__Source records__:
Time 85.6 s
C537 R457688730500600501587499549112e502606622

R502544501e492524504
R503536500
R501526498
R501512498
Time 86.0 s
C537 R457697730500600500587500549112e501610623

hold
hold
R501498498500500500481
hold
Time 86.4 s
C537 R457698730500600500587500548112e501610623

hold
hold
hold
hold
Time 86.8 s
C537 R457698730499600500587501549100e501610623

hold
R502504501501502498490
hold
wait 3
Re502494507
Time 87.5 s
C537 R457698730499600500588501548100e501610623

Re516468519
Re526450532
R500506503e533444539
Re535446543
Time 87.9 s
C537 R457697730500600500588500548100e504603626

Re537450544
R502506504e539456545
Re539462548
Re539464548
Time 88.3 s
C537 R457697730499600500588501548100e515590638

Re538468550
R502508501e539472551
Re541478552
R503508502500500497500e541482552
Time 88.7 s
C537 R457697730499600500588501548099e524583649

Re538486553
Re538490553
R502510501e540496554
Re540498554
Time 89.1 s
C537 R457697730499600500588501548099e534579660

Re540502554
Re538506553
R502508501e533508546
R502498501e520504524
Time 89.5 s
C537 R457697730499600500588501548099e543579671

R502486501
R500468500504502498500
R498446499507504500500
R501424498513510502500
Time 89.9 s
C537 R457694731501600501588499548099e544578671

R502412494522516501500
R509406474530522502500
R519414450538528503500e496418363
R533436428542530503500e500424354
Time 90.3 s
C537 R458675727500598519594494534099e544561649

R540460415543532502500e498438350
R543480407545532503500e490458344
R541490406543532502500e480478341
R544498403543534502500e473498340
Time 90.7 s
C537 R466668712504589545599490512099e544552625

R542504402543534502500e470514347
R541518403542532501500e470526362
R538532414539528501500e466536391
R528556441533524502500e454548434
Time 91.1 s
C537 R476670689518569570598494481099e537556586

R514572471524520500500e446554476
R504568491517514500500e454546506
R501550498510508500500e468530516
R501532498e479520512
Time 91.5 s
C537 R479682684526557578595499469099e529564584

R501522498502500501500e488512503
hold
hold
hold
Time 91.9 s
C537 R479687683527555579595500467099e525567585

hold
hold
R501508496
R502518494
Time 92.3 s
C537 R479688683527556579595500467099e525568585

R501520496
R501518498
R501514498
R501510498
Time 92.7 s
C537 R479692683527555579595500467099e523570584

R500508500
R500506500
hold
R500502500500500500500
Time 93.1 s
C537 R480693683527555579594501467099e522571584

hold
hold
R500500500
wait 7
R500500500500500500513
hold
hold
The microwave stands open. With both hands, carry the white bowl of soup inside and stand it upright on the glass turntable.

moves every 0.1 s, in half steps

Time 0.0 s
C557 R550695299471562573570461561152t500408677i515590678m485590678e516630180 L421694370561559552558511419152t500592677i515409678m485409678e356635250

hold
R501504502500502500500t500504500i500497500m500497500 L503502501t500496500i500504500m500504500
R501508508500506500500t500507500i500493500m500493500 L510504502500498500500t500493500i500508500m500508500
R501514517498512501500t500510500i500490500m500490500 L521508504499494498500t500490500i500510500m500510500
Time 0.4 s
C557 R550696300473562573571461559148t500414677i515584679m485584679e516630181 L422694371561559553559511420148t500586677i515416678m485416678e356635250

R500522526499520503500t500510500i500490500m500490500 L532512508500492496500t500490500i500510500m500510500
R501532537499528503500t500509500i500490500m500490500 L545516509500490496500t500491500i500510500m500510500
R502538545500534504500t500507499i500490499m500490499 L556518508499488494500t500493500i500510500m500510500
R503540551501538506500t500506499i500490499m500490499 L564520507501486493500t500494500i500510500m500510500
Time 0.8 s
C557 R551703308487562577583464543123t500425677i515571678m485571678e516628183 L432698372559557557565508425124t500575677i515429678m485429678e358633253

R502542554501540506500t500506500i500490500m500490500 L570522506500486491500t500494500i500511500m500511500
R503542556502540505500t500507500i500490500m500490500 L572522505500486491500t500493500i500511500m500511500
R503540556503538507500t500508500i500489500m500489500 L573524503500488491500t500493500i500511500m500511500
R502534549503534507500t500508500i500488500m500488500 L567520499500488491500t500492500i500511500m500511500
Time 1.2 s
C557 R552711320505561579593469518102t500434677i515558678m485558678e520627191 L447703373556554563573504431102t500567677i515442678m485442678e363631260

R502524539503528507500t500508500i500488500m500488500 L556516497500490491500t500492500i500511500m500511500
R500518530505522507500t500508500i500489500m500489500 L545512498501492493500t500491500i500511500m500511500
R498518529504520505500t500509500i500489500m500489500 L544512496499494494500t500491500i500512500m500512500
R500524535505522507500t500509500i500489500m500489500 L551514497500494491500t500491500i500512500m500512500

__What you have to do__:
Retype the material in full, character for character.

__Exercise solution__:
Time 85.6 s
C537 R457688730500600501587499549112e502606622

R502544501e492524504
R503536500
R501526498
R501512498
Time 86.0 s
C537 R457697730500600500587500549112e501610623

hold
hold
R501498498500500500481
hold
Time 86.4 s
C537 R457698730500600500587500548112e501610623

hold
hold
hold
hold
Time 86.8 s
C537 R457698730499600500587501549100e501610623

hold
R502504501501502498490
hold
wait 3
Re502494507
Time 87.5 s
C537 R457698730499600500588501548100e501610623

Re516468519
Re526450532
R500506503e533444539
Re535446543
Time 87.9 s
C537 R457697730500600500588500548100e504603626

Re537450544
R502506504e539456545
Re539462548
Re539464548
Time 88.3 s
C537 R457697730499600500588501548100e515590638

Re538468550
R502508501e539472551
Re541478552
R503508502500500497500e541482552
Time 88.7 s
C537 R457697730499600500588501548099e524583649

Re538486553
Re538490553
R502510501e540496554
Re540498554
Time 89.1 s
C537 R457697730499600500588501548099e534579660

Re540502554
Re538506553
R502508501e533508546
R502498501e520504524
Time 89.5 s
C537 R457697730499600500588501548099e543579671

R502486501
R500468500504502498500
R498446499507504500500
R501424498513510502500
Time 89.9 s
C537 R457694731501600501588499548099e544578671

R502412494522516501500
R509406474530522502500
R519414450538528503500e496418363
R533436428542530503500e500424354
Time 90.3 s
C537 R458675727500598519594494534099e544561649

R540460415543532502500e498438350
R543480407545532503500e490458344
R541490406543532502500e480478341
R544498403543534502500e473498340
Time 90.7 s
C537 R466668712504589545599490512099e544552625

R542504402543534502500e470514347
R541518403542532501500e470526362
R538532414539528501500e466536391
R528556441533524502500e454548434
Time 91.1 s
C537 R476670689518569570598494481099e537556586

R514572471524520500500e446554476
R504568491517514500500e454546506
R501550498510508500500e468530516
R501532498e479520512
Time 91.5 s
C537 R479682684526557578595499469099e529564584

R501522498502500501500e488512503
hold
hold
hold
Time 91.9 s
C537 R479687683527555579595500467099e525567585

hold
hold
R501508496
R502518494
Time 92.3 s
C537 R479688683527556579595500467099e525568585

R501520496
R501518498
R501514498
R501510498
Time 92.7 s
C537 R479692683527555579595500467099e523570584

R500508500
R500506500
hold
R500502500500500500500
Time 93.1 s
C537 R480693683527555579594501467099e522571584

hold
hold
R500500500
wait 7
R500500500500500500513
hold
hold
The microwave stands open. With both hands, carry the white bowl of soup inside and stand it upright on the glass turntable.

moves every 0.1 s, in half steps

Time 0.0 s
C557 R550695299471562573570461561152t500408677i515590678m485590678e516630180 L421694370561559552558511419152t500592677i515409678m485409678e356635250

hold
R501504502500502500500t500504500i500497500m500497500 L503502501t500496500i500504500m500504500
R501508508500506500500t500507500i500493500m500493500 L510504502500498500500t500493500i500508500m500508500
R501514517498512501500t500510500i500490500m500490500 L521508504499494498500t500490500i500510500m500510500
Time 0.4 s
C557 R550696300473562573571461559148t500414677i515584679m485584679e516630181 L422694371561559553559511420148t500586677i515416678m485416678e356635250

R500522526499520503500t500510500i500490500m500490500 L532512508500492496500t500490500i500510500m500510500
R501532537499528503500t500509500i500490500m500490500 L545516509500490496500t500491500i500510500m500510500
R502538545500534504500t500507499i500490499m500490499 L556518508499488494500t500493500i500510500m500510500
R503540551501538506500t500506499i500490499m500490499 L564520507501486493500t500494500i500510500m500510500
Time 0.8 s
C557 R551703308487562577583464543123t500425677i515571678m485571678e516628183 L432698372559557557565508425124t500575677i515429678m485429678e358633253

R502542554501540506500t500506500i500490500m500490500 L570522506500486491500t500494500i500511500m500511500
R503542556502540505500t500507500i500490500m500490500 L572522505500486491500t500493500i500511500m500511500
R503540556503538507500t500508500i500489500m500489500 L573524503500488491500t500493500i500511500m500511500
R502534549503534507500t500508500i500488500m500488500 L567520499500488491500t500492500i500511500m500511500
Time 1.2 s
C557 R552711320505561579593469518102t500434677i515558678m485558678e520627191 L447703373556554563573504431102t500567677i515442678m485442678e363631260

R502524539503528507500t500508500i500488500m500488500 L556516497500490491500t500492500i500511500m500511500
R500518530505522507500t500508500i500489500m500489500 L545512498501492493500t500491500i500511500m500511500
R498518529504520505500t500509500i500489500m500489500 L544512496499494494500t500491500i500512500m500512500
R500524535505522507500t500509500i500489500m500489500 L551514497500494491500t500491500i500512500m500512500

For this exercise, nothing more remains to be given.